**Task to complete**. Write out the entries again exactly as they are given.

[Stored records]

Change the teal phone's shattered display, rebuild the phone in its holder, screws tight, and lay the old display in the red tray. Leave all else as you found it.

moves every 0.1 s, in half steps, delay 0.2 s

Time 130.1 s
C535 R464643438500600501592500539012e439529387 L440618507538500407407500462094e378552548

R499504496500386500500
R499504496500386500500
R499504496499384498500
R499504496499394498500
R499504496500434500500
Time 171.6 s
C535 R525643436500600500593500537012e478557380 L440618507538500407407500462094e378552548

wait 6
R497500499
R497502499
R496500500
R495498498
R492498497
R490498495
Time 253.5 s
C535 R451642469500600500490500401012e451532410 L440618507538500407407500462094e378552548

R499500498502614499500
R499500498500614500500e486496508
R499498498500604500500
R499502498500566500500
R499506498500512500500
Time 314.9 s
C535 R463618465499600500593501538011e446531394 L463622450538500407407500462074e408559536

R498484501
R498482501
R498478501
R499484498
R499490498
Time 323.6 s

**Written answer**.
Change the teal phone's shattered display, rebuild the phone in its holder, screws tight, and lay the old display in the red tray. Leave all else as you found it.

moves every 0.1 s, in half steps, delay 0.2 s

Time 130.1 s
C535 R464643438500600501592500539012e439529387 L440618507538500407407500462094e378552548

R499504496500386500500
R499504496500386500500
R499504496499384498500
R499504496499394498500
R499504496500434500500
Time 171.6 s
C535 R525643436500600500593500537012e478557380 L440618507538500407407500462094e378552548

wait 6
R497500499
R497502499
R496500500
R495498498
R492498497
R490498495
Time 253.5 s
C535 R451642469500600500490500401012e451532410 L440618507538500407407500462094e378552548

R499500498502614499500
R499500498500614500500e486496508
R499498498500604500500
R499502498500566500500
R499506498500512500500
Time 314.9 s
C535 R463618465499600500593501538011e446531394 L463622450538500407407500462074e408559536

R498484501
R498482501
R498478501
R499484498
R499490498
Time 323.6 s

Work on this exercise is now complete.